Microsoft released a warning about their certificates Windows that have expired, explaining that users should leave them on the device because they are required for its operation (backwards compatibility).
In addition, Microsoft explains that deleting such a certificate could interrupt the operation, making it impossible to boot the system.
This usually applies to older versions of Windows as Windows 10 is not included in the list of operating systems that certificates could cause problems with.
"As part of a procedureof public key infrastructure (PKI from public key infrastructure), some administrators may decide to remove trusted root certificates from a domain based on Windows, a Windows-based server, or a Windows-based client.

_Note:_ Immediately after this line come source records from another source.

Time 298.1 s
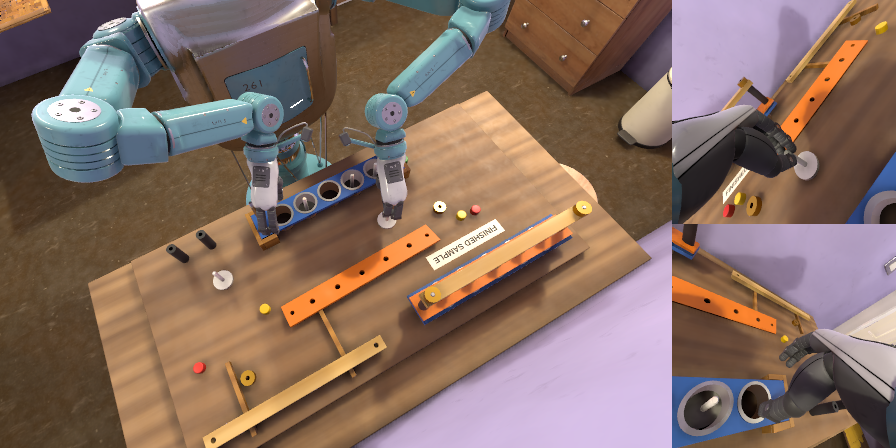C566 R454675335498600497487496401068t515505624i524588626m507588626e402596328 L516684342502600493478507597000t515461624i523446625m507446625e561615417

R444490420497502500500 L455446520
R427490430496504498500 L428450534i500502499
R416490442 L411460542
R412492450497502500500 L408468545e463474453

However, the root certificates listed in the Prerequisites section are required for the operating system to function properly. Because removing the following certificates may limit the functionality of the operating system or cause it to fail to boot computer, you should not remove them”.
The company says that even if a certificate has expired, the operating system uses it for compatibility with older versions, as it checks for files that have been signed before the expiration date.
"Some certificates have expired. However, these certificates are required for backward compatibility. "Even if there is an expired root certificate, anything signed using that certificate before the expiration date requires validation by a root certificate."
More information you can find in the post of Microsoft. However, the above information applies to Windows 7, Windows Vista, Windows XP, and older Windows Server operating systems.